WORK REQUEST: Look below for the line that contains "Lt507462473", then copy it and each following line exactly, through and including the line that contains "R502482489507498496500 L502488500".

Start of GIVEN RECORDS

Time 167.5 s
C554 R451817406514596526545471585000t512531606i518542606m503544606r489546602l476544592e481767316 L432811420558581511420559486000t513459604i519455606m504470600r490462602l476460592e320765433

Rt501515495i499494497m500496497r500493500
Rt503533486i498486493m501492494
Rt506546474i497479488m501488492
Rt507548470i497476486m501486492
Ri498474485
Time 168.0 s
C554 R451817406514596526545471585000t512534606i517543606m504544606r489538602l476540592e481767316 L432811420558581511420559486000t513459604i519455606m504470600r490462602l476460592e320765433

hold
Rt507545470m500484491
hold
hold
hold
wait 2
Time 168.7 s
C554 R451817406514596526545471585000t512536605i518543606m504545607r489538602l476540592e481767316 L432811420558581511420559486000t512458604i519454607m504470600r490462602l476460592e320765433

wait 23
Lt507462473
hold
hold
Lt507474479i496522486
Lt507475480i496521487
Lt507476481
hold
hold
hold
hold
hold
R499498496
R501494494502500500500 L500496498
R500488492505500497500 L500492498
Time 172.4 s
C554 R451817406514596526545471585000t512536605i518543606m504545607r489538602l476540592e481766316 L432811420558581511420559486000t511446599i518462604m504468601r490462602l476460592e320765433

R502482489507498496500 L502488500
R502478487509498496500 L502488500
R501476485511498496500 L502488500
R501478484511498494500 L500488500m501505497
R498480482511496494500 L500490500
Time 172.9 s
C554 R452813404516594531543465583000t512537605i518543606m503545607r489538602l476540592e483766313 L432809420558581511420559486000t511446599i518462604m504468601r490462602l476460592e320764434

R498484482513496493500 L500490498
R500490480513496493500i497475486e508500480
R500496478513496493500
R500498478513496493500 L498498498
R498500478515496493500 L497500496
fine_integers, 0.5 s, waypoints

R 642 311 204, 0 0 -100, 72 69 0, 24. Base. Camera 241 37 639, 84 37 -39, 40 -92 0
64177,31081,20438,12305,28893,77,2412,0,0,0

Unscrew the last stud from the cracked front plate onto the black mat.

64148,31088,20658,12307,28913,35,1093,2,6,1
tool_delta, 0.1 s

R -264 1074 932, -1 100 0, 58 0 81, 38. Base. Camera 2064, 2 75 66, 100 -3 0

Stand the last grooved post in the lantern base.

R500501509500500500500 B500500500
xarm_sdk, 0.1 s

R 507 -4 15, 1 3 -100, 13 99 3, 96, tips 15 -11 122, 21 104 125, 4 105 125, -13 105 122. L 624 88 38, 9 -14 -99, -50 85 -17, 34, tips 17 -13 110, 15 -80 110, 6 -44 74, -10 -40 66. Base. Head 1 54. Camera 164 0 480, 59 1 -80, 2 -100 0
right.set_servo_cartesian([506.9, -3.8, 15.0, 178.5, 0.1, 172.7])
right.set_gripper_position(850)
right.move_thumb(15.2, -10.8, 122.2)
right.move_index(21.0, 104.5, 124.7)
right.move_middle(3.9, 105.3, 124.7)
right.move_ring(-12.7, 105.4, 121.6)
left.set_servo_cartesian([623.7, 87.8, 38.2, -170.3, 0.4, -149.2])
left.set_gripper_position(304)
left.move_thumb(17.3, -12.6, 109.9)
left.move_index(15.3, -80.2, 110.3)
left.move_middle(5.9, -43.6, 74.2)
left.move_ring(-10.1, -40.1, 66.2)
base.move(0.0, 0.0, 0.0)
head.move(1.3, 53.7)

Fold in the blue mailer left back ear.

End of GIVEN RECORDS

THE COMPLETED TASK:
Lt507462473
hold
hold
Lt507474479i496522486
Lt507475480i496521487
Lt507476481
hold
hold
hold
hold
hold
R499498496
R501494494502500500500 L500496498
R500488492505500497500 L500492498
Time 172.4 s
C554 R451817406514596526545471585000t512536605i518543606m504545607r489538602l476540592e481766316 L432811420558581511420559486000t511446599i518462604m504468601r490462602l476460592e320765433

R502482489507498496500 L502488500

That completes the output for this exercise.